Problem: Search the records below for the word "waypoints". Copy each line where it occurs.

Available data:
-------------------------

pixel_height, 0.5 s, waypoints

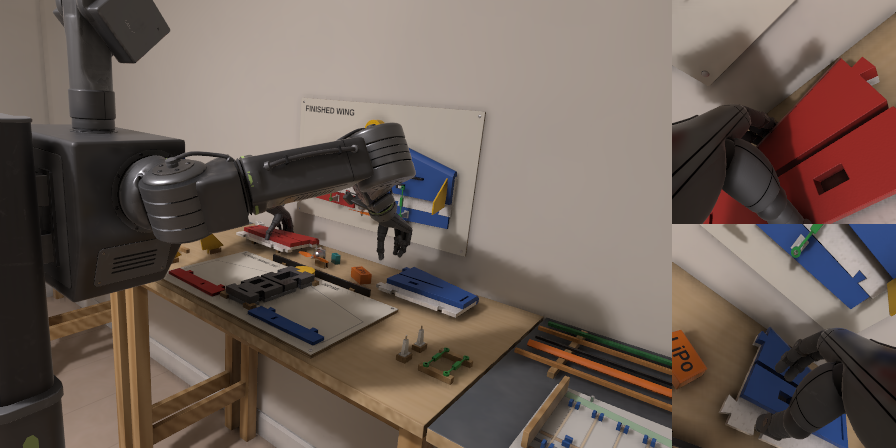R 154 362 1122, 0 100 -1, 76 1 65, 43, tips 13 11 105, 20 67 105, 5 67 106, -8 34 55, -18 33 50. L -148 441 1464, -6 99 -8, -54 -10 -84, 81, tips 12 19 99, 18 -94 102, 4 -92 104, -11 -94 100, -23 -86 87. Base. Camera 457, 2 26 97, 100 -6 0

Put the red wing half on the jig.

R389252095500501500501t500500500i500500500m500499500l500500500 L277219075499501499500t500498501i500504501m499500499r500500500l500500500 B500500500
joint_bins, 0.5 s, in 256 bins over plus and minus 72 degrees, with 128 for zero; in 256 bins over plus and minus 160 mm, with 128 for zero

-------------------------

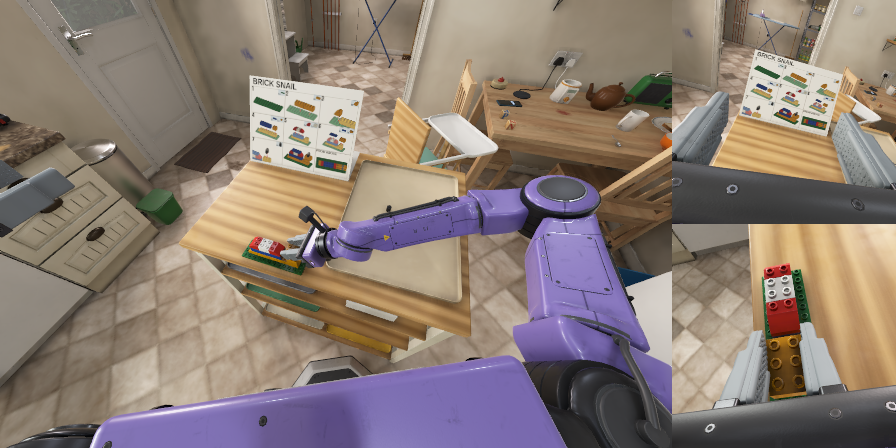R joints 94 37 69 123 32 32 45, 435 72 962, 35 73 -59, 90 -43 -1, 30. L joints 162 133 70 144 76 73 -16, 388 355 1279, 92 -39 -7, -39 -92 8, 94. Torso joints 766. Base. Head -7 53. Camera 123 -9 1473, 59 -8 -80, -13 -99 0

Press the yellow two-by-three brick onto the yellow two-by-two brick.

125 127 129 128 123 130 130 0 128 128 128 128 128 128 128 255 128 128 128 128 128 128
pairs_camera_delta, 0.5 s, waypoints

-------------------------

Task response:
pixel_height, 0.5 s, waypoints
pairs_camera_delta, 0.5 s, waypoints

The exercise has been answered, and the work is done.